Jim Williams has been watching birds and writing about their antics since before "Gilligan's Island" went into reruns. Join him for his unique insights, his everyday adventures and an open conversation about the birds in your back yard and beyond.
Here from the book are three views of a pigeon: skeleton, bones fleshed out, and bird with skin and feather sheaves.
You can't tell a bird by its feathers alone.
Your Sunday chicken looks one way in the coop, another way when its plucked. Without feathers you have a better idea of how the bird is made. Roasted and eaten, the bones that remain tell the rest of the story (a story more easily read if you reassemble the bird).
In her amazing book "The Unfeathered Bird" artist and writer Katrina van Grouw has with great skill disassembled birds for us, and then reassembled them.
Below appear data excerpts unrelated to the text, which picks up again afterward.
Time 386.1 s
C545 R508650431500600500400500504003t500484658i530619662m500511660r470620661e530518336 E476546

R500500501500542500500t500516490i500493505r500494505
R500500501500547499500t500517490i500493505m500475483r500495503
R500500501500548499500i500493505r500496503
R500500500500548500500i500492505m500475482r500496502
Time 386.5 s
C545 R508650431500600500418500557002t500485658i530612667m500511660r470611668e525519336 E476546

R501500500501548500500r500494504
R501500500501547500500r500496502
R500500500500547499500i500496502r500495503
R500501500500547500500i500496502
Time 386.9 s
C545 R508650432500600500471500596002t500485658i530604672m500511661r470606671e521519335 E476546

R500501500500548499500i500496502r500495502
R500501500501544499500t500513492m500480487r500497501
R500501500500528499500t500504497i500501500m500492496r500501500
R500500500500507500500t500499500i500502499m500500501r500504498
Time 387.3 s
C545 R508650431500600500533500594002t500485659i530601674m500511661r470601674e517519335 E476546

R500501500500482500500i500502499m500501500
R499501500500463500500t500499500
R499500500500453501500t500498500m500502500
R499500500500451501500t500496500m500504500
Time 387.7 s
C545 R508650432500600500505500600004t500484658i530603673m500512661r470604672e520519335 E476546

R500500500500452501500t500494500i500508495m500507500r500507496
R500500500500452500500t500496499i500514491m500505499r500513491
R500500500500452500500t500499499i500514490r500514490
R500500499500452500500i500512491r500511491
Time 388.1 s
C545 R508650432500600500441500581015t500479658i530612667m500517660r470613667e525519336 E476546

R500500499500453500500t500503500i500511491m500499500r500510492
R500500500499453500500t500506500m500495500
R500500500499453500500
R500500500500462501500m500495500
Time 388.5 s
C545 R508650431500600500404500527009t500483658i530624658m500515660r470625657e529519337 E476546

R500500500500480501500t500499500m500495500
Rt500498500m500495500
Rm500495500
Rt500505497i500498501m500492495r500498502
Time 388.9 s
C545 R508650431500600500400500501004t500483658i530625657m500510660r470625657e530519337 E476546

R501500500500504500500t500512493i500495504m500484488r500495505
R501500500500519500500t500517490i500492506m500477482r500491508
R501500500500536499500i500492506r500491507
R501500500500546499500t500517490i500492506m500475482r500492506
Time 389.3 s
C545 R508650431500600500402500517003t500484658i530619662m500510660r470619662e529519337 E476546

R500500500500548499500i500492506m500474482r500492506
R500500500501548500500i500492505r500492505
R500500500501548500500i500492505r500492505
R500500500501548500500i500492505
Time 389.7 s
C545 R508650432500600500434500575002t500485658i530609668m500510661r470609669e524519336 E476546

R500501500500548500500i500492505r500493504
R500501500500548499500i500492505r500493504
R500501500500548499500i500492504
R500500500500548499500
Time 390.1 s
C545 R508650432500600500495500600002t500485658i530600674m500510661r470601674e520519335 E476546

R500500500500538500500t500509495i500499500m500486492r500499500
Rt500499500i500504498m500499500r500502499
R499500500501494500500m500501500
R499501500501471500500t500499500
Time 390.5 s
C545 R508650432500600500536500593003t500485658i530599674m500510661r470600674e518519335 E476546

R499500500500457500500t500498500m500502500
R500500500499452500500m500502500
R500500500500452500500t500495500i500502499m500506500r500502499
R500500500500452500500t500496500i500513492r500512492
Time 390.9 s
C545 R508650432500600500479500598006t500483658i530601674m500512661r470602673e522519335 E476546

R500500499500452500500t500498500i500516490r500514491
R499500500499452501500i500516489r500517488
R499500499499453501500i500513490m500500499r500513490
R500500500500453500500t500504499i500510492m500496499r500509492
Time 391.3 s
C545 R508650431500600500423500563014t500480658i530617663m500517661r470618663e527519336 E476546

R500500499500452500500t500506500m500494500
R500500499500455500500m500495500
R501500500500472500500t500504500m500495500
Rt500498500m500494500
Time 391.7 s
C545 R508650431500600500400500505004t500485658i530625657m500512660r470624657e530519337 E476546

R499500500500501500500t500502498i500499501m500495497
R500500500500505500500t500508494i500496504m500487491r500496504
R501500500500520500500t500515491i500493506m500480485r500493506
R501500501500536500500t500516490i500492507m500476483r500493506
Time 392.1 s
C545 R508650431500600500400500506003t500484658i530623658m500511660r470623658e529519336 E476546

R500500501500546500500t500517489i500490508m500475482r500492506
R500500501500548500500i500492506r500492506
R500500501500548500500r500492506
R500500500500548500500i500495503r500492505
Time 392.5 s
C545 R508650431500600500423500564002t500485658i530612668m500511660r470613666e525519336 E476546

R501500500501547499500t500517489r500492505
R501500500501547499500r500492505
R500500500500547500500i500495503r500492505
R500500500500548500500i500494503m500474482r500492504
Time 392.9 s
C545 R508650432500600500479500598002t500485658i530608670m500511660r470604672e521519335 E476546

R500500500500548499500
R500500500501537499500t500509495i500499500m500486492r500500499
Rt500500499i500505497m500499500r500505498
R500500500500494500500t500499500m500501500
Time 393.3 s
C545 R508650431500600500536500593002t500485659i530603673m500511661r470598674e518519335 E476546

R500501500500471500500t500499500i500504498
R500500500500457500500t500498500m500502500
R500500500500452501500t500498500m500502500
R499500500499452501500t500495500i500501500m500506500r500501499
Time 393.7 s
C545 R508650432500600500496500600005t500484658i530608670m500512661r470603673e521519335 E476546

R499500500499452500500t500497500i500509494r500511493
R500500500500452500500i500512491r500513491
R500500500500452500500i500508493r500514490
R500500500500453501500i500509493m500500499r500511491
Her drawings of dozens of species chosen from six orders and families show us birds from the inside out. It is a very different and informative perspective.
We are greeted by the image is a Southern Cassowary, bulky skeleton plodding out of its dark Australian jungle habitat. Second largest bird in the world, this fruit-eater looks more reptilian than avian. Its feet are those of a dinosaur.
Then comes the trunk of a Common Moorhen, skinned, an egg-shaped mass. Cover the caption and it's hard to know just what this is. Clear text answers the questions.
Here is the breastbone of a Mallard, then its vertebral column and pelvis, long and snake-like. Here is the head of a Woodpigeon, head with skin removed, skull, tongue, a cross-section of its eyeball. Then more skulls, feet, legs, wings and tails presented in large, simple drawings, the beautiful sketches she worked for 25 years to produce.
"Five years of innocent research," she writes in the introduction, followed by 15 years trying to convince a publisher that this was a good idea, and then "several more years of very hard labor."
Fortunately, she found a home for the project, Princeton University Press. Princeton has put Ms. van Grouw's art and text in almost handsome book, 12 inches top to bottom, 10 inches wide, 287 pages, designed by the artist to offer an illustration on almost every page. This makes turning each page an adventure. Particularly welcome is the large size with which many images are so boldly presented.
Full skeletons, bones finely drawn are shaded to create three-dimensional images. Some appear unbird-like. This is not how we see these animals. Put flesh on them, draw individual muscles, and the need for feathers to complete the picture remains. Feathers are what we know, bones and flesh the entire story revealed.
Storks and herons have similar basic shapes -- long legs, long neck, long bills. Plucked, however, as Ms. van Grouw does, there are distinct differences created by the needs of each species. Herons have evolved to hunt with wet feet, sliding a narrow body between reeds as they hunt, lunging with bill. I've watched a Great Blue Heron stab into the water, rising with an impaled bullhead. Herons are musketeers of the marsh. Storks have evolved to hunt where bulky bodies work just fine, slimmness not a necessity. They snap at prey found.
Form has followed function, as Ms. van Grouw illustrates. Anatomy is destiny.
These drawings tell many stories, answer many questions. On the foot of a heron is a middle toe, its claw pectinated -- comb-like, a grooming tool. The feet of grebes, as big as a hand on the page, resemble baseball gloves, webbed to provide propulsion. The grouse drawing shows a very deep breastbone, its keel, large to accommodate attachment of the strong muscles that allow these birds to jump into rapid flight.
And here is Willie Loman from "Death of a Salesman," a Little Penguin, its flesh removed, slouching home after a bad day at the office. The preen gland, something all birds have in common, plus tail and wing feathers remain, vague clues.
We began with a chicken. Here it is, on page 213, a Cornish Broiler, feathers gone, near oven-ready. It has the body and thighs of a bird two or three times its size, awkward looking, completely lacking the grace of other birds. We have created something grotesque. (That, however, does not affect flavor.)
It's early in the year, but I doubt if 2013 will see a book published that is more interesting or fascinating or better done than Ms. van Grouw's. It is $49.95, worth every penny, a world-wide birding expedition like no other.